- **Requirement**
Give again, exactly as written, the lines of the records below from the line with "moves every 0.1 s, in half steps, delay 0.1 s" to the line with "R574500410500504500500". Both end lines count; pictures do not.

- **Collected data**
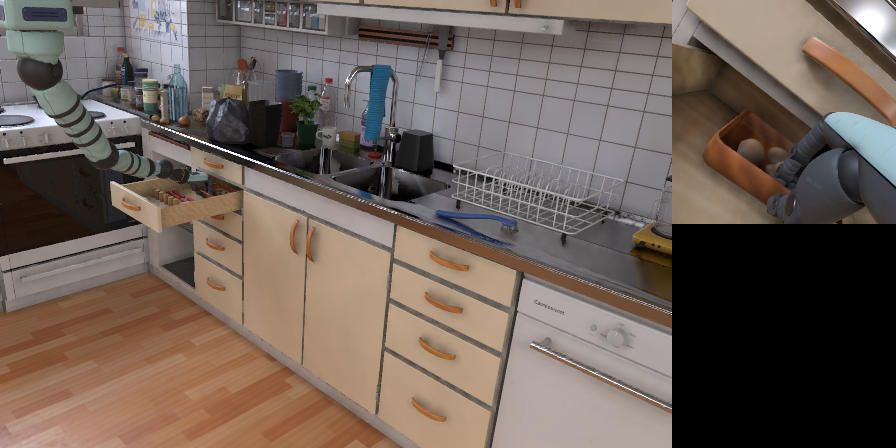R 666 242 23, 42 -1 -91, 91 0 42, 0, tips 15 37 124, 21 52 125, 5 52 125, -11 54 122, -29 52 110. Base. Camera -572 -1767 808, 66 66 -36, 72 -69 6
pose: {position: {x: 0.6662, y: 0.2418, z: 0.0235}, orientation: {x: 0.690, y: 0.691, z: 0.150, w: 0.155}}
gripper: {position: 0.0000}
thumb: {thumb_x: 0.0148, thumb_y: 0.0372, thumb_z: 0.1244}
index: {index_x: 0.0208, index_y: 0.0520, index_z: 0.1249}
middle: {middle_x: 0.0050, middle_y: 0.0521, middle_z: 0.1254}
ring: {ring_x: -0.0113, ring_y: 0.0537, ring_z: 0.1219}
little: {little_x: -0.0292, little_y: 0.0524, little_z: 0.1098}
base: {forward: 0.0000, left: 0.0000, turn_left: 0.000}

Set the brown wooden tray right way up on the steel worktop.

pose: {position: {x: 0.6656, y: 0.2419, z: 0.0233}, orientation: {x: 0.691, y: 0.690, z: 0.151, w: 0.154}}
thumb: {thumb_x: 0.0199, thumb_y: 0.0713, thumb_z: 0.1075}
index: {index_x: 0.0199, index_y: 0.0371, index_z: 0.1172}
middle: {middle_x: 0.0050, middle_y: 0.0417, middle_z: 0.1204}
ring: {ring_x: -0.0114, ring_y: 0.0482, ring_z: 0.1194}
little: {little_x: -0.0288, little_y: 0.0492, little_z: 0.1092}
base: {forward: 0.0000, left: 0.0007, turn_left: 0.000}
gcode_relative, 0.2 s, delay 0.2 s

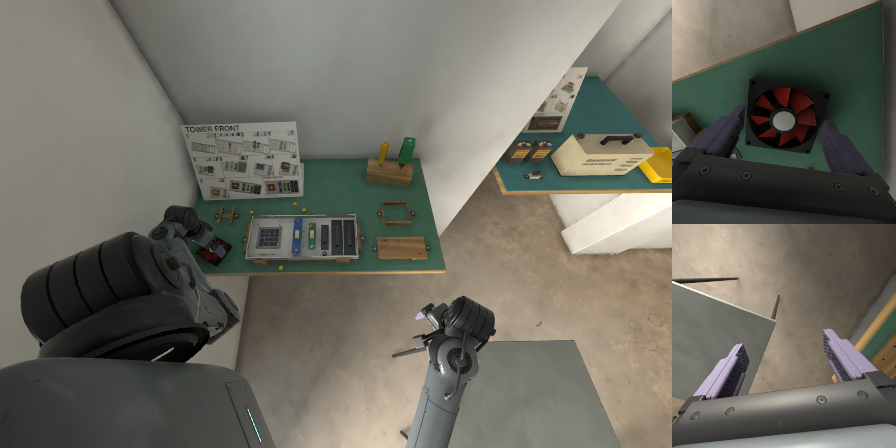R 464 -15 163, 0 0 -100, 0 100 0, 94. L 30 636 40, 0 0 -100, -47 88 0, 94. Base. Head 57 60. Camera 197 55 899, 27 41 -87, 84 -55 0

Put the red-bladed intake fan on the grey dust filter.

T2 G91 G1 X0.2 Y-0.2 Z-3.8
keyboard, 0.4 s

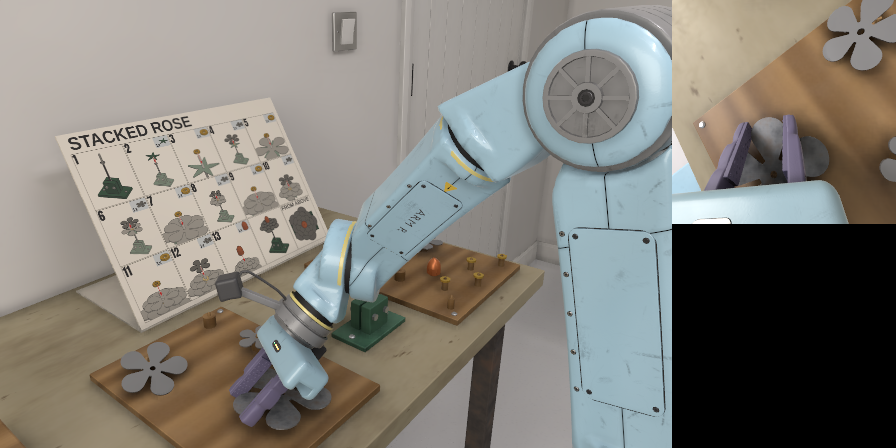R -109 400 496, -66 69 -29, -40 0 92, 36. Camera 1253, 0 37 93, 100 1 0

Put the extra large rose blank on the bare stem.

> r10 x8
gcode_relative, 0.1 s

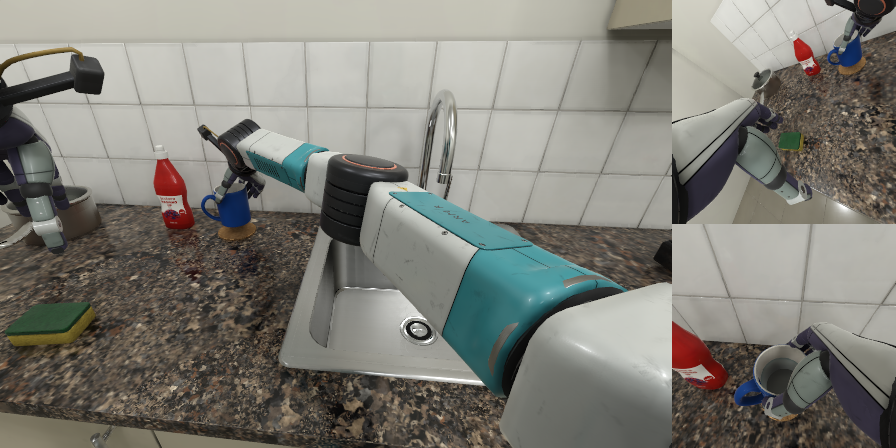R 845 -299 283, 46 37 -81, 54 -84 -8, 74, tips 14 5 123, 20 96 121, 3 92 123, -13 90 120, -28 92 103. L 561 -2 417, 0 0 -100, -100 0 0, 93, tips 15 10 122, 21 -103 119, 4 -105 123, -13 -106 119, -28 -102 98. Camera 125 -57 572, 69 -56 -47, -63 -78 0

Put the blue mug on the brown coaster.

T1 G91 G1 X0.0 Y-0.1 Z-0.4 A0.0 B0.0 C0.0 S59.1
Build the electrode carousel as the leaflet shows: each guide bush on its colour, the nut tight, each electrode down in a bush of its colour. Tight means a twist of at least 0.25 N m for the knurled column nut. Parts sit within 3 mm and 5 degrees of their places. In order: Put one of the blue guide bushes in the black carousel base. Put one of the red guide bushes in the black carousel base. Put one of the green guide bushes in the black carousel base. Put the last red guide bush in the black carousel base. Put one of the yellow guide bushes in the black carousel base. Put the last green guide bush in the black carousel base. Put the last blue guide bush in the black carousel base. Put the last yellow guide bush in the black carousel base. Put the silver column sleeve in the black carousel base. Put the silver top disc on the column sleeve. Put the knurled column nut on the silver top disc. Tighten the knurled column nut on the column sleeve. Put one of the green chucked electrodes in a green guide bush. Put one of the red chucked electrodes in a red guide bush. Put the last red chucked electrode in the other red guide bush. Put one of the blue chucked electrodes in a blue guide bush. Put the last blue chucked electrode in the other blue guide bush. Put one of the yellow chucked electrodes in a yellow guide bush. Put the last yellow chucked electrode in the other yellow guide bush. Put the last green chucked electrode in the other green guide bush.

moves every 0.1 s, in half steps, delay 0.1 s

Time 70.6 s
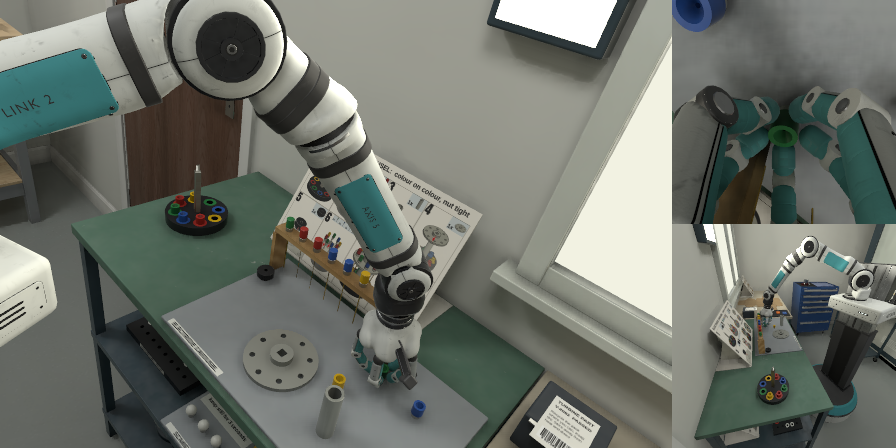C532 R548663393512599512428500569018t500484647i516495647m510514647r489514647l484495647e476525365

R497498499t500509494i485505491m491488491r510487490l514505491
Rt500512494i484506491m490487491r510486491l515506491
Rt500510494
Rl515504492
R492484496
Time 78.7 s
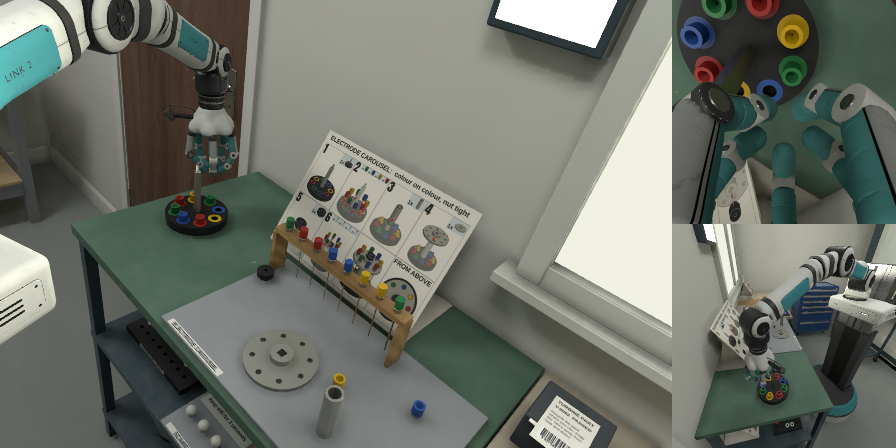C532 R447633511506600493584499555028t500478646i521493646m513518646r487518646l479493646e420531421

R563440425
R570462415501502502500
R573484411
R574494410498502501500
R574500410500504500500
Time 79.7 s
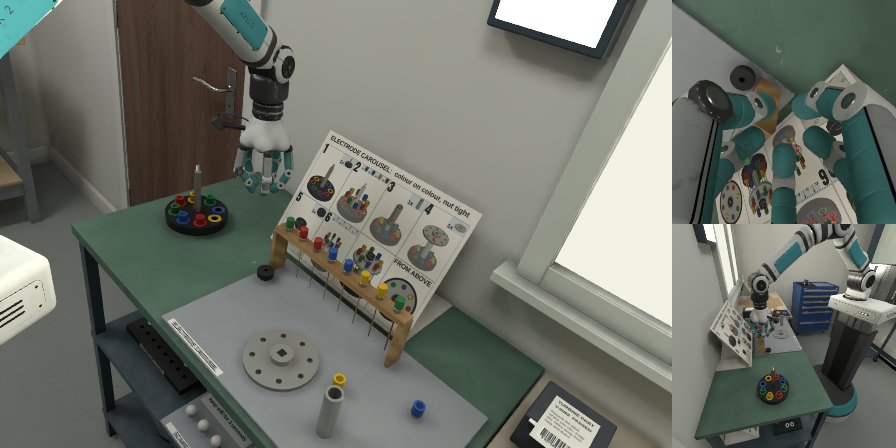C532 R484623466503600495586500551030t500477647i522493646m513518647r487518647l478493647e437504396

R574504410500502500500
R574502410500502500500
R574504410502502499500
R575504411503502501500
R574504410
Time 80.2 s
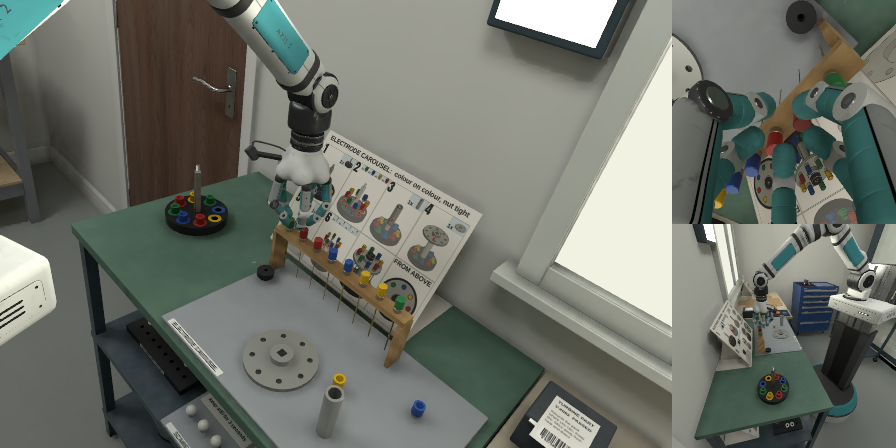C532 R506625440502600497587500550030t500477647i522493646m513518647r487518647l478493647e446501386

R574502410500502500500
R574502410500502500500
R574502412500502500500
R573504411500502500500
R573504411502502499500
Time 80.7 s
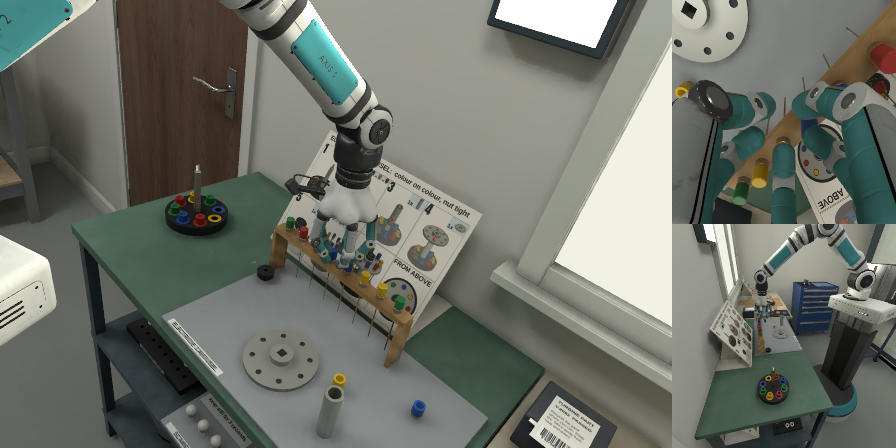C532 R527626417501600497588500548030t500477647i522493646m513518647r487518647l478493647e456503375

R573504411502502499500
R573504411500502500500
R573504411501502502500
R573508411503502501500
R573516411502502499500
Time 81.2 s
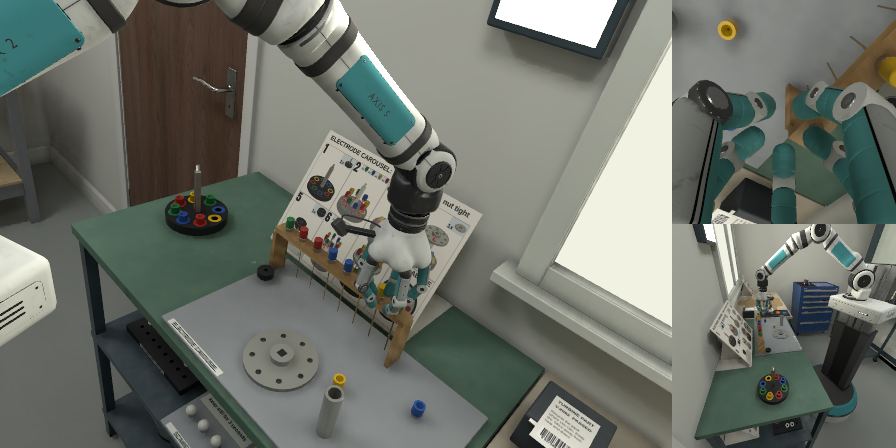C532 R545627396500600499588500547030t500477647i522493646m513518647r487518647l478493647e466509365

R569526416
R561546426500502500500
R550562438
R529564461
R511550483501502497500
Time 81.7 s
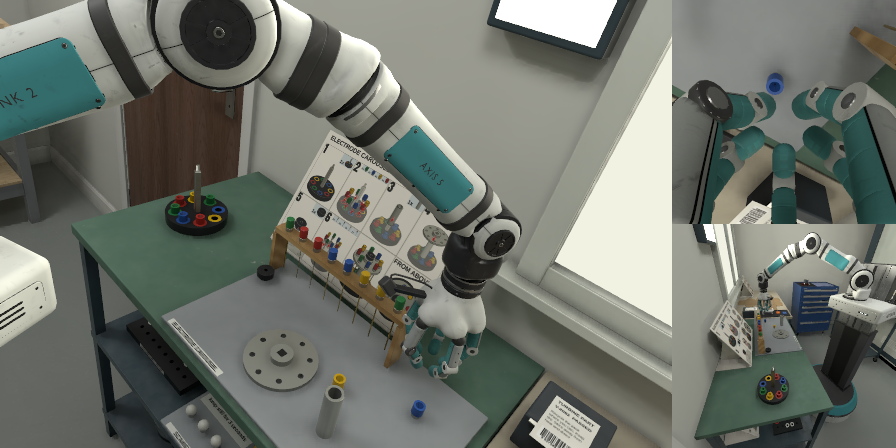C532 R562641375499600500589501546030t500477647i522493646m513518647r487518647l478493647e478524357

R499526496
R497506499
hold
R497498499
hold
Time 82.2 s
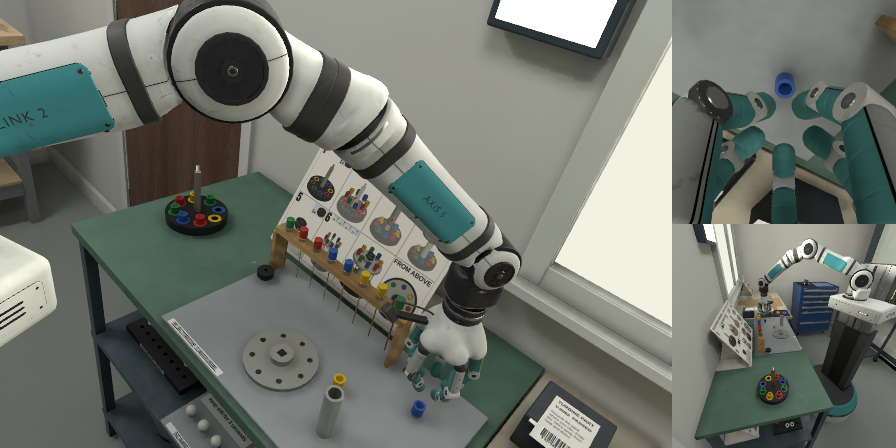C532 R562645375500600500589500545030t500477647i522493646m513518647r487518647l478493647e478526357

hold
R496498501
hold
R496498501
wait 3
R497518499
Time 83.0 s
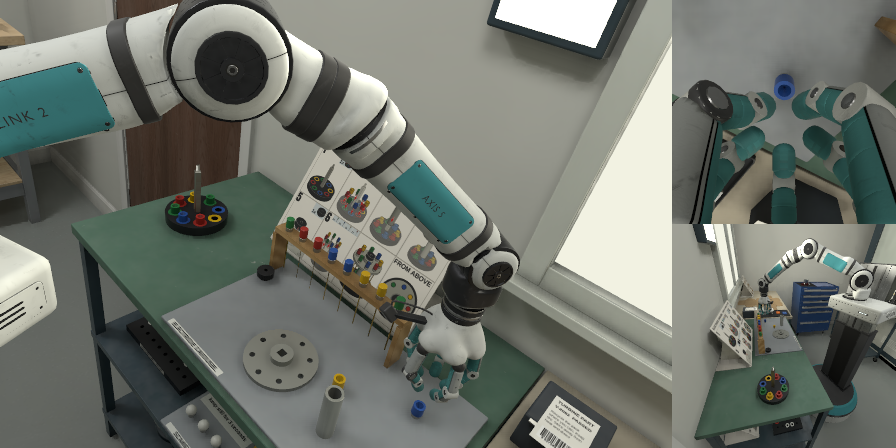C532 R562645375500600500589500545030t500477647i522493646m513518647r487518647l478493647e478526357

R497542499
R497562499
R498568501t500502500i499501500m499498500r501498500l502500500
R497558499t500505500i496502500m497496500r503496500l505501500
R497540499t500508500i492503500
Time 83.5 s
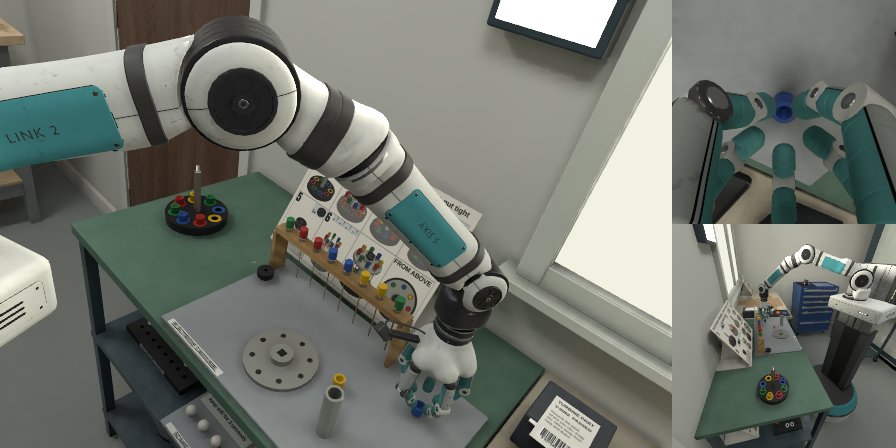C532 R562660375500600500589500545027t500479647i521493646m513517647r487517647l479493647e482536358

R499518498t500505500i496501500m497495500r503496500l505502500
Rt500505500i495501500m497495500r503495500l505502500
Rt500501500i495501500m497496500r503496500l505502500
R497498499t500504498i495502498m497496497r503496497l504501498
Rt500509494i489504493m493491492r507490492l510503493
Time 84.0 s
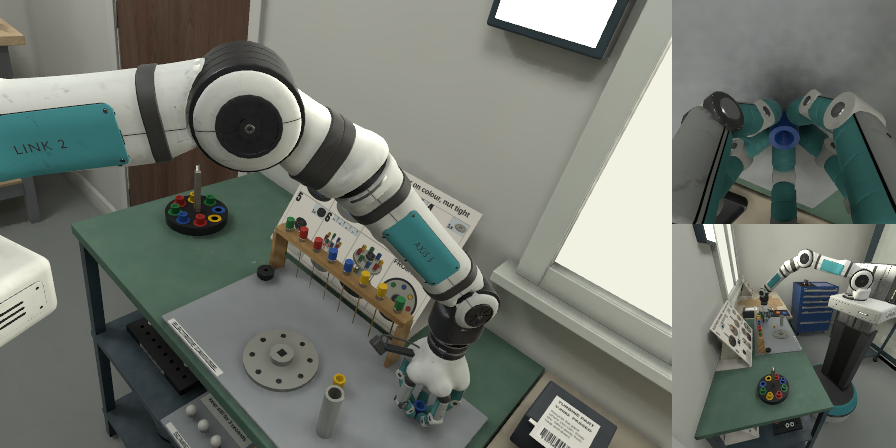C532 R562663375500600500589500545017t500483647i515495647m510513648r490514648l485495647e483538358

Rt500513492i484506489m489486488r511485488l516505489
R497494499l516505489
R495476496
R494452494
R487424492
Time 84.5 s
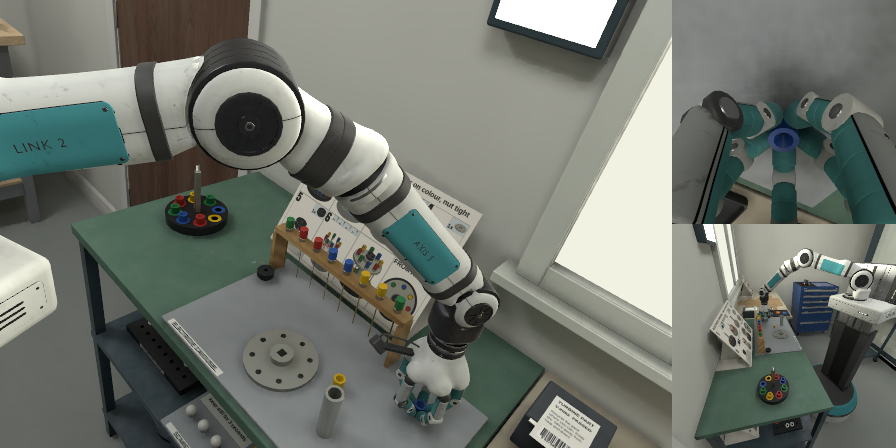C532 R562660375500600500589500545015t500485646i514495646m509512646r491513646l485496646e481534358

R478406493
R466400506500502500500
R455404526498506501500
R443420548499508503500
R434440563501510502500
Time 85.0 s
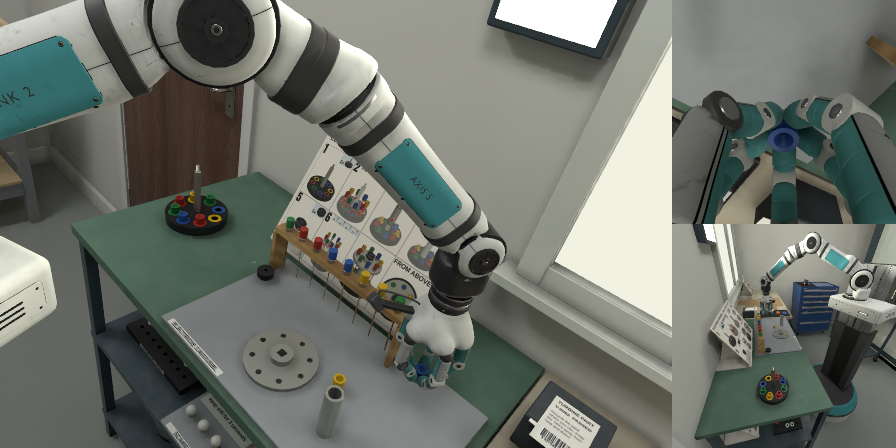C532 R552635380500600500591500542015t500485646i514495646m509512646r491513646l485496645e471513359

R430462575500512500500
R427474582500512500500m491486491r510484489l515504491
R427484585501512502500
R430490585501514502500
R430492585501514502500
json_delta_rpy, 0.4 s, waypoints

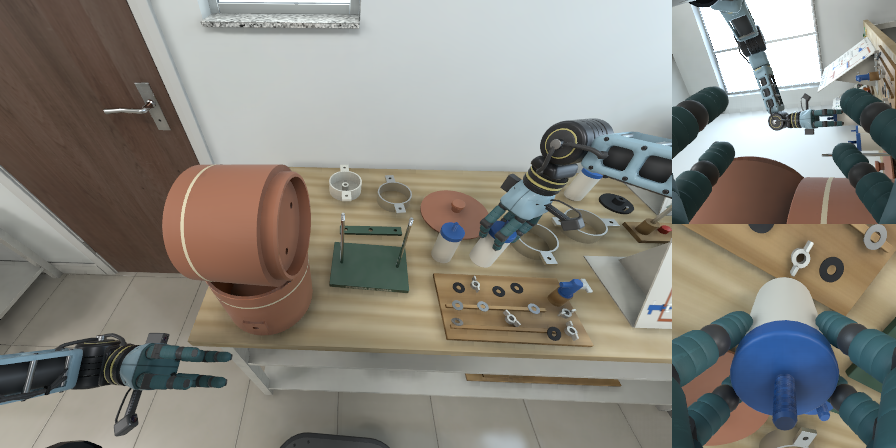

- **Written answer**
moves every 0.1 s, in half steps, delay 0.1 s

Time 70.6 s
C532 R548663393512599512428500569018t500484647i516495647m510514647r489514647l484495647e476525365

R497498499t500509494i485505491m491488491r510487490l514505491
Rt500512494i484506491m490487491r510486491l515506491
Rt500510494
Rl515504492
R492484496
Time 78.7 s
C532 R447633511506600493584499555028t500478646i521493646m513518646r487518646l479493646e420531421

R563440425
R570462415501502502500
R573484411
R574494410498502501500
R574500410500504500500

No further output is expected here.